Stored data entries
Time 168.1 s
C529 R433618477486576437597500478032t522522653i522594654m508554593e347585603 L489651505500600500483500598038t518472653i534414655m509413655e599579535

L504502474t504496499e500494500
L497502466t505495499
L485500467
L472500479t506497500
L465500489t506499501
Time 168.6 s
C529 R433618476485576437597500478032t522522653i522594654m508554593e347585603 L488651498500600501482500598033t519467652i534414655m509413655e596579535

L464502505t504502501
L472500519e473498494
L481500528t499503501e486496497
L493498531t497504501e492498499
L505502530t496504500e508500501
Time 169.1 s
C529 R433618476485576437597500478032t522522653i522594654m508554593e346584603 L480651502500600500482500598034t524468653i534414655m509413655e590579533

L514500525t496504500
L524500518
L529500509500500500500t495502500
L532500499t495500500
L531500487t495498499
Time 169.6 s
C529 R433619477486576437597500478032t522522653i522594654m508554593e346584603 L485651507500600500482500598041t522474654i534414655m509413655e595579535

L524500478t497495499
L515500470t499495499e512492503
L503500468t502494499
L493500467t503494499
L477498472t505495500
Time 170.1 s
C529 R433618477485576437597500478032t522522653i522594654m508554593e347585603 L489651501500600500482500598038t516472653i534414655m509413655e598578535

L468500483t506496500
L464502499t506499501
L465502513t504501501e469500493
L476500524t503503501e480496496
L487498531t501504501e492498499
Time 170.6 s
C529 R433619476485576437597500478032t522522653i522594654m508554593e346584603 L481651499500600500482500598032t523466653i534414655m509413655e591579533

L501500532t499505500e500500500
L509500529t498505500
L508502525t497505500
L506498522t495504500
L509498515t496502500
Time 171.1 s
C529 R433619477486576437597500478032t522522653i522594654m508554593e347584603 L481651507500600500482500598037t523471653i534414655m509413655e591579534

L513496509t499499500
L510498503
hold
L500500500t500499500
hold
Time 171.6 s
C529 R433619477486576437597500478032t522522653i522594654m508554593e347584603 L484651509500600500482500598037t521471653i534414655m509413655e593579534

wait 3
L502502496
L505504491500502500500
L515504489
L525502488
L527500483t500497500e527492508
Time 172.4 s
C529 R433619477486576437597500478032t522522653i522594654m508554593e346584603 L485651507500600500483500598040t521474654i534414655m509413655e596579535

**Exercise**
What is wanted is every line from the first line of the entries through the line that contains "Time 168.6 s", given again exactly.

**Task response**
Time 168.1 s
C529 R433618477486576437597500478032t522522653i522594654m508554593e347585603 L489651505500600500483500598038t518472653i534414655m509413655e599579535

L504502474t504496499e500494500
L497502466t505495499
L485500467
L472500479t506497500
L465500489t506499501
Time 168.6 s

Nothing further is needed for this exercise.